In the late 1960s researchers developed a four part stress inventory that ranked the impact of various life changes (adversities) on four aspects of American life. These aspects of life are:
* Financial
* Personal
* Family
* Career
The title for each of these were based on the predominant factor in each inventory and not wholly encompassing of the spirit of each category.
The “Financial” category deals not only with issues of income and expenses, debt and savings, but almost all other non-personal health related physical resource issues in one’s life including the provision of food and water, housing, clothing and even transportation.

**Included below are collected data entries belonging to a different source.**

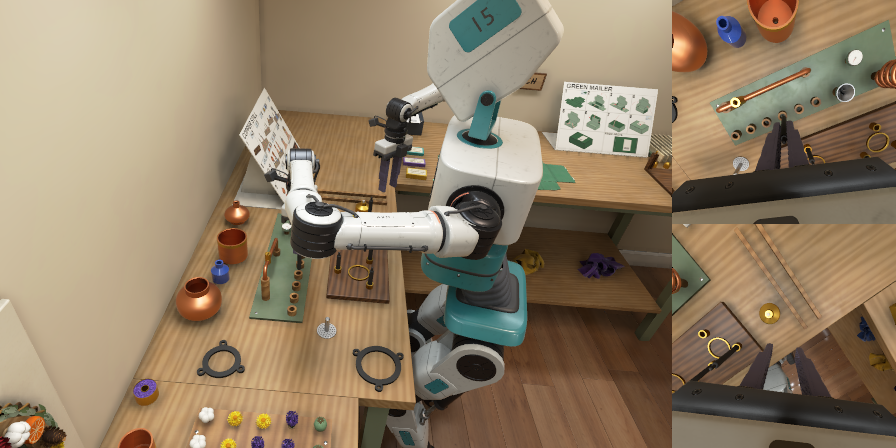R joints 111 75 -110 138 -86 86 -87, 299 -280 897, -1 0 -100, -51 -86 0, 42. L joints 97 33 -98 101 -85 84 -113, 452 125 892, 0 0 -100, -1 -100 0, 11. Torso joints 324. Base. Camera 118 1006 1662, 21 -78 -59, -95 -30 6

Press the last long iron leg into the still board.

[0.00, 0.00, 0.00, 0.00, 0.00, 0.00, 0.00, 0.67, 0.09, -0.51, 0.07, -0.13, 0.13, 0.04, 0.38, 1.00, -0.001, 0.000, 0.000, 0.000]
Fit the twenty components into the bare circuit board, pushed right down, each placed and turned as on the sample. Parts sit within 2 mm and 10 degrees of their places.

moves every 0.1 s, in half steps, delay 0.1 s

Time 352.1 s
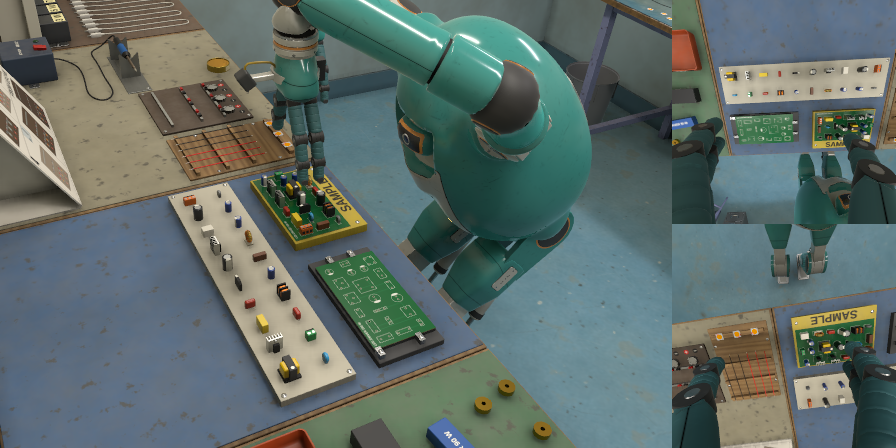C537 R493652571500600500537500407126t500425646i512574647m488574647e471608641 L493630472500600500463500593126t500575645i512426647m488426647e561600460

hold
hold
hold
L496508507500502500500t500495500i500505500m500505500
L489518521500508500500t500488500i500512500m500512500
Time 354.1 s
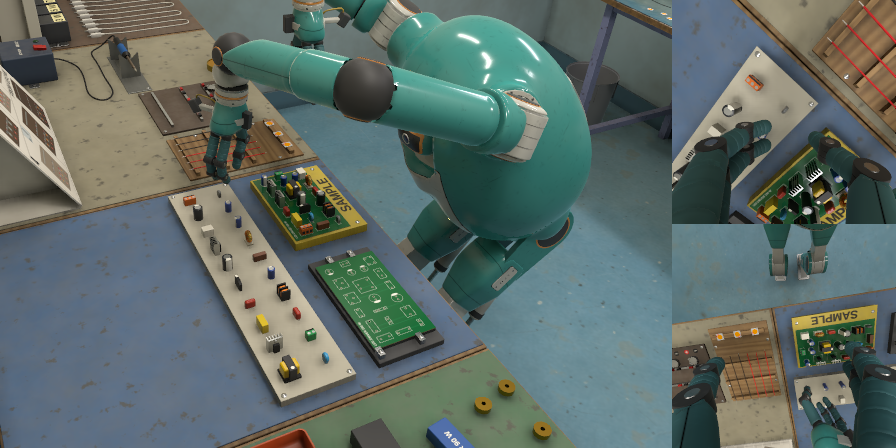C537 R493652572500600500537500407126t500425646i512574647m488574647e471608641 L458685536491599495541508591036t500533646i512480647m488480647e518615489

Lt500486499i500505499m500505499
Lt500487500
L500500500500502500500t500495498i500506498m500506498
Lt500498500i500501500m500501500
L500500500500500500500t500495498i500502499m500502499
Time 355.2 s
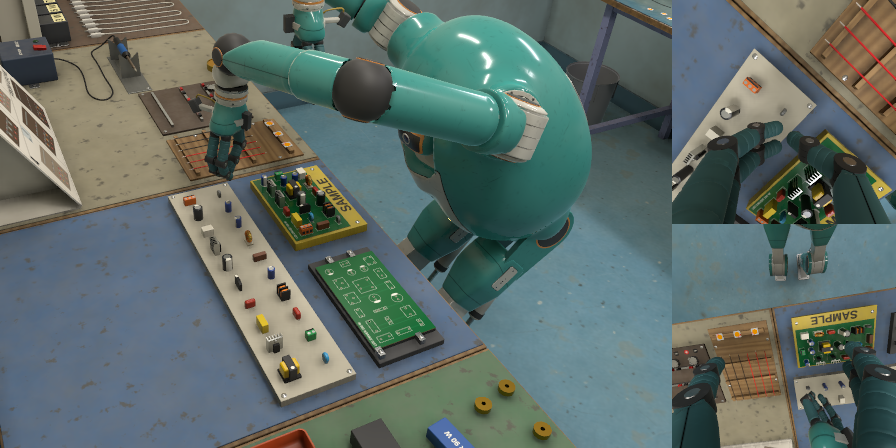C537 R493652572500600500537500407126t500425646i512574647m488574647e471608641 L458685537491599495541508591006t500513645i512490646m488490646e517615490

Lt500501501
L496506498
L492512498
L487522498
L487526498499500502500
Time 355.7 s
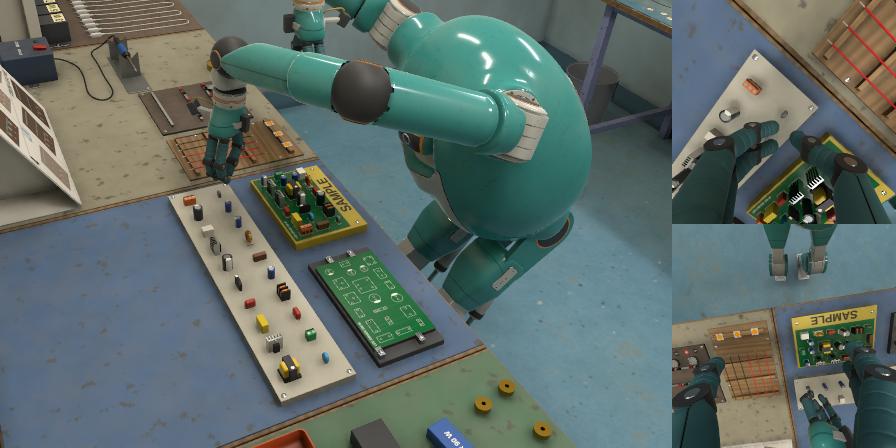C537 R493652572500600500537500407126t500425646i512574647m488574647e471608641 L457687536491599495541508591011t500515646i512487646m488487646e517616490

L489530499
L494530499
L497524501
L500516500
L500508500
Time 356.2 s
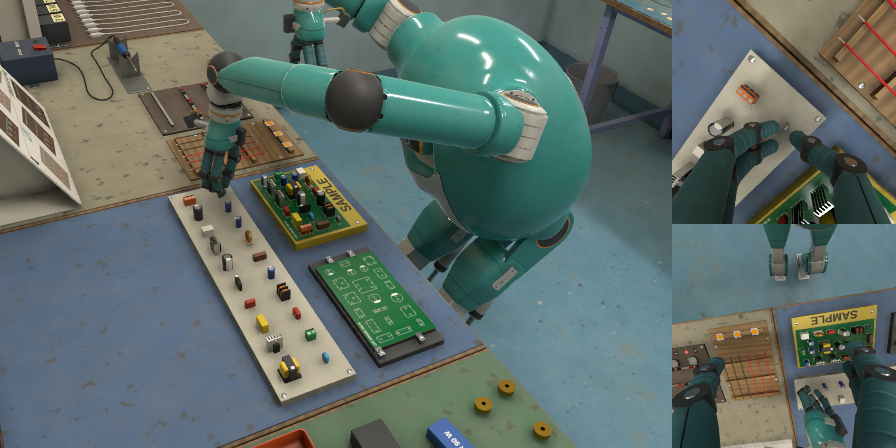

The “Personal” category deals primarily with physical health and personal emotional stressors.
The “Family” category encompasses all you non-workplace relationships.
The “Career” category deals not with just having a job but with the relationships that surrounded your workplace and your community.
It is not difficult to see how each of these 100 point gauges has a different aspect of our resilience. Personal measures our emotional and spiritual resilience as a small portion of our physical resource. Financial is an excellent gauge of our total physical resilience as it relates to our ability to provide for our own resources, personally and in our business.
The family inventory when combined with the career inventory provides an accurate gauge of our relationship resilience as between these two inventories they account for all of the significant relationships that impact our ability to obtain both emotional resources as well as physical resources from those in our network of support.
This quartet of “choke point” inventories provides us an estimate of our resilience in the physical, emotional, relationship realms. The higher the score, the lower your resilience. When there is an area of high score, we then know to focus our efforts on improving our resources in those areas of resilience. This is often done by eliminating the choke point to resilience and occasionally by eliminating those things that are taxing our reserve.
Unfortunately there is no inventory for spiritual resilience. Instead, there is one simple question. Do I believe? Note, this question does not ask do I believe in …? It only asks “do I believe?” This yes no question is an all or none on the 100 points for spiritual resilience. Research has time and time again proven that through the act of believing regardless of what we believe in, we retain all 100 points of resilience.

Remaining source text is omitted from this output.